Fusiform aneurysms are less common than saccular aneurysms, but have higher associated mortality and rebleeding rates. Recently, flow diversion has emerged as a possible treatment option. The purpose of this study was to determine the safety and efficacy of the Pipeline Embolization Device (PED) for the treatment of ruptured and unruptured fusiform aneurysms. This was a retrospective analysis of patients with fusiform intracranial aneurysms treated with a PED at a quaternary care center between January 2012 and September 2019. Occlusion rates, neurologic morbidity/mortality, and other clinical variables were analyzed. Twenty-nine patients with 30 fusiform aneurysms were treated with a PED. Sixteen aneurysms (53%) were located in the anterior circulation and 14 aneurysms (47%) were in the posterior circulation. The mean maximal diameter of the aneurysms was 10.1 ± 5.6 mm (range 2.3-25 mm). Angiographic and clinical follow-up were available for 28 aneurysms (93%). The median follow-up was 17.4 months (IQR 4.8 to 28 months) and occlusion rates were graded according to the O'Kelly-Marotta (OKM) scale. Of patients with DSA follow-up, 15 aneurysms (60%) were completely occluded (OKM D) and 19 aneurysms (76%) had a favorable occlusion result (OKM C1-3 and D).

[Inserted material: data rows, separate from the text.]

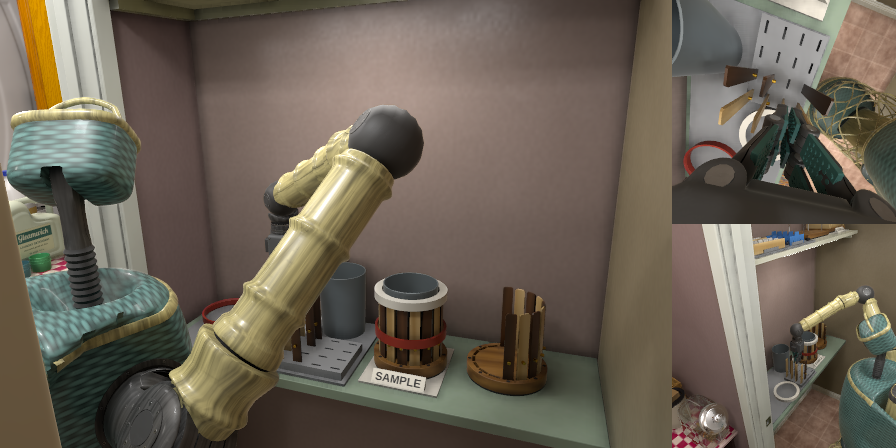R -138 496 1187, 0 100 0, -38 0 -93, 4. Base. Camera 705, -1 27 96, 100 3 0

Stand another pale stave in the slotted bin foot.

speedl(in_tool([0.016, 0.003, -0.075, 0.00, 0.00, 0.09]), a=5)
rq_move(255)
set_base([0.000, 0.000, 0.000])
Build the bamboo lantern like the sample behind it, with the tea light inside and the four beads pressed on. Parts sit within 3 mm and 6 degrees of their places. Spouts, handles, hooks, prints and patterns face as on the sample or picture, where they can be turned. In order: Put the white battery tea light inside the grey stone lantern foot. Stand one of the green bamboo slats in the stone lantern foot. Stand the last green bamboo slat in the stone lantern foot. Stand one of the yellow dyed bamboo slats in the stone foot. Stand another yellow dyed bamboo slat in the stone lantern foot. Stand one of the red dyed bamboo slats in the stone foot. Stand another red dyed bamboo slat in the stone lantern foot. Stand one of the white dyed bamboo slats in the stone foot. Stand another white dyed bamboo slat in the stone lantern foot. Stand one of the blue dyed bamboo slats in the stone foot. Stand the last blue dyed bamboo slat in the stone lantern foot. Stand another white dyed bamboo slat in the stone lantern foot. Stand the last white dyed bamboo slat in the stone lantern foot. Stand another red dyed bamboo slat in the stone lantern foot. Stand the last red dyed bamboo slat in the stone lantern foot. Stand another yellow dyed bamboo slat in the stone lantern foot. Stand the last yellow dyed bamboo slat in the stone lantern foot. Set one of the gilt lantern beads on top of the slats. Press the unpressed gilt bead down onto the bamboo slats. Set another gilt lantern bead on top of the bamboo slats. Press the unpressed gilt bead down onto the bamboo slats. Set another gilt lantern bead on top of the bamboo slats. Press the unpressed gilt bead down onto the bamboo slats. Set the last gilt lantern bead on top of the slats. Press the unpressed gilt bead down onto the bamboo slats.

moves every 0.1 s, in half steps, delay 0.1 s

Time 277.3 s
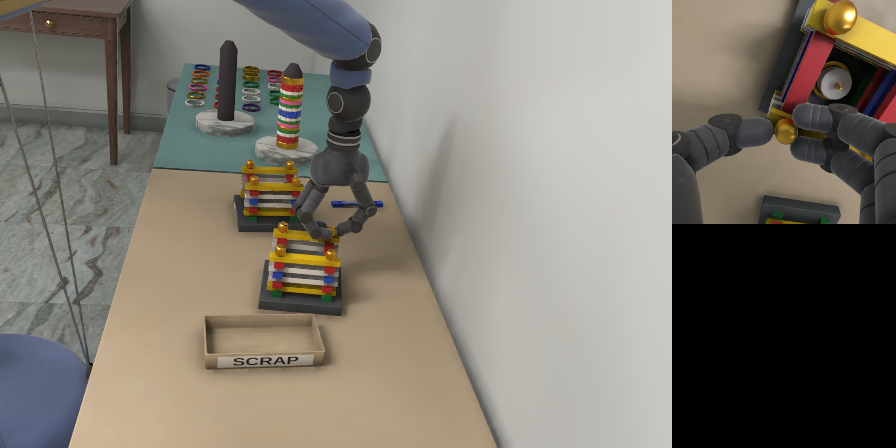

The overall complication rate was 26.7% with a neurological morbidity rate of 6.7% and neurological mortality rate of 3.4%. Flow diversion can be an effective treatment for both ruptured and unruptured fusiform aneurysms. Nevertheless, complete occlusion rates are lower than for saccular aneurysms. Therefore, flow diversion should be considered only if other more direct treatment options, such as clipping or stent/coiling are not applicable. Flow diversion should be used cautiously in patients presenting with rupture.

摘要

梭形动脉瘤比囊状动脉瘤少见,但与之相关的死亡率和再出血率更高。最近,血流导向装置已成为一种可能的治疗选择。本研究旨在确定 Pipeline 栓塞装置(PED)治疗破裂和未破裂梭形颅内动脉瘤的安全性和有效性。这是一项回顾性分析,纳入 2012 年 1 月至 2019 年 9 月在一家四级医疗中心接受 PED 治疗的梭形颅内动脉瘤患者。分析了闭塞率、神经功能障碍/死亡率和其他临床变量。29 例患者共 30 个梭形动脉瘤接受了 PED 治疗。16 个动脉瘤(53%)位于前循环,14 个动脉瘤(47%)位于后循环。动脉瘤的最大直径平均值为 10.1±5.6mm(范围 2.3-25mm)。28 个动脉瘤(93%)有血管造影和临床随访资料。中位随访时间为 17.4 个月(IQR 4.8-28 个月),闭塞率根据 O'Kelly-Marotta(OKM)分级标准进行评估。有 DSA 随访的患者中,15 个动脉瘤(60%)完全闭塞(OKM D),19 个动脉瘤(76%)闭塞结果良好(OKM C1-3 和 D)。总的并发症发生率为 26.7%,神经功能障碍发生率为 6.7%,神经死亡率为 3.4%。血流导向装置可有效治疗破裂和未破裂的梭形动脉瘤。然而,完全闭塞率低于囊状动脉瘤。因此,只有在其他更直接的治疗方法(如夹闭或支架/线圈)不适用时,才应考虑血流导向装置。在破裂的患者中应谨慎使用血流导向装置。